A son échelle, ce témoin de trois décennies de bouleversements postsoviétiques fait le lien entre les guerres du Caucase des années 1990 et l'invasion de l'Ukraine en février 2022, dénoncée par Kiev comme une résurgence de l'impérialisme russe.
"Sergo a vu beaucoup d'horreurs. Mais il est toujours resté souriant, gentil, aimant", dit son frère cadet, Dimitri Gornakachvili. "Personne ne pouvait lui faire répéter un mensonge."
L'AFP a retracé son parcours en partant du village d'Omalo, dans la vallée géorgienne de Pankissi (nord-est), frontalière de la Tchétchénie.
Pendant les deux conflits (1994-1996, 1999-2009) opposant Moscou à une rébellion indépendantiste tchétchène progressivement islamiste, cette vallée servait de sanctuaire aux séparatistes.
Ces derniers franchissaient les montagnes pour se cacher en Géorgie. Des milliers de civils y fuyaient aussi les exactions russes.
En 2004, le gouvernement géorgien, soutenu par Washington, en a chassé les islamistes. Mais dans les années 2010, des dizaines de ses habitants ont rejoint le groupe Etat islamique en Syrie et en Irak.
Depuis, la paix est revenue dans la vallée.
- Ancêtres -
Le regard affuté de Tamaz Tsintsalachvili vous transperce. Puis sa poignée de main vous écrase. On se présente en russe et il rétorque, en russe, qu'il "déteste les Russes".
Dans la vallée de Pankissi, cet homme de 69 ans, cousin du père de Sergo Gornakachvili, n'est pas n'importe qui.
Il affirme avoir été entrepreneur dans le pétrole à Grozny, la capitale tchétchène, y avoir subi les bombardements russes, et avoir été entraîneur de l'équipe égyptienne junior de lutte gréco-romaine.
Fin mars 2024, peu avant sa mort au combat à 36 ans, Sergo Gornakachvili avait retrouvé Tamaz Tsintsalachvili à Omalo.
"Quand Sergo est venu avec son frère, il m'a demandé de me rendre au cimetière avec lui. Il s'est rendu sur les tombes de ses ancêtres", raconte l'ancien. "C'était comme s'il nous disait au revoir."
De par son père, Sergo Gornakachvili était membre de la minorité kiste. Cette ethnie musulmane, majoritaire dans la vallée, parle un dialecte tchétchène.
Mais il était né en Ukraine, pays de sa mère, et s'était converti au christianisme orthodoxe. Très jeune, avec ses deux frères et sa soeur, il était parti vivre en Géorgie, à Akhmeta, aux portes de la vallée de Pankissi.
- Enfance -
L'institutrice de Sergo Gornakachvili, Mzia Sekhniachvili, 68 ans, reçoit l'AFP à Akhmeta sur un banc près duquel tombent des feuilles mortes.

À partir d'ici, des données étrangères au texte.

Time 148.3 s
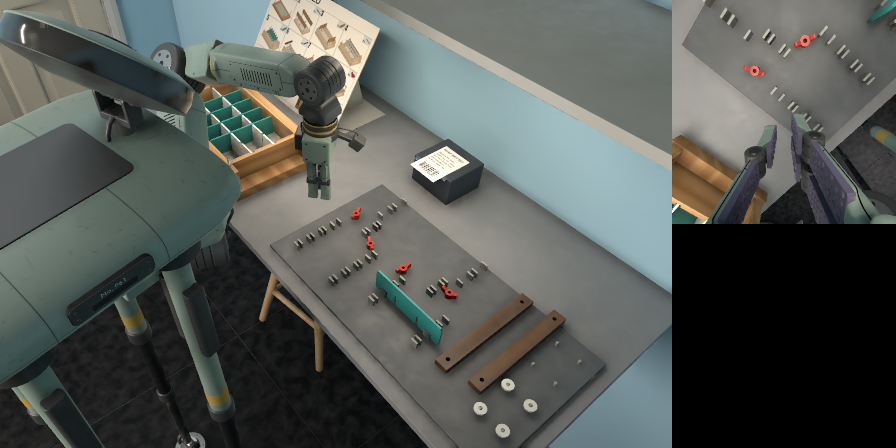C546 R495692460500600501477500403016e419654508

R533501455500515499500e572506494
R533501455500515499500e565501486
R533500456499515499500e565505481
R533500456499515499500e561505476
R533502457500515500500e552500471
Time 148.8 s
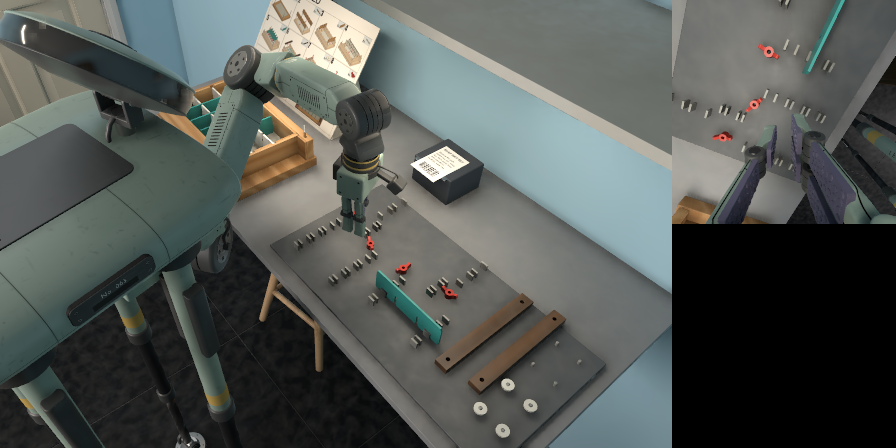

La volubile enseignante se souvient d'un élève intelligent, sportif, qui faisait chavirer les coeurs de ses petites camarades. Une époque marquée par les crises ayant suivi la dislocation de l'URSS.
L'indépendance de la Géorgie est alors endeuillée par deux guerres : l'une contre les séparatistes d'Ossétie du Sud (1991-1992), l'autre contre ceux d'Abkhazie (1992-1993) soutenus par Moscou.
Ces conflits, perdus par Tbilissi, ont fait des milliers de morts et nourri une rancoeur tenace à l'égard de la Russie.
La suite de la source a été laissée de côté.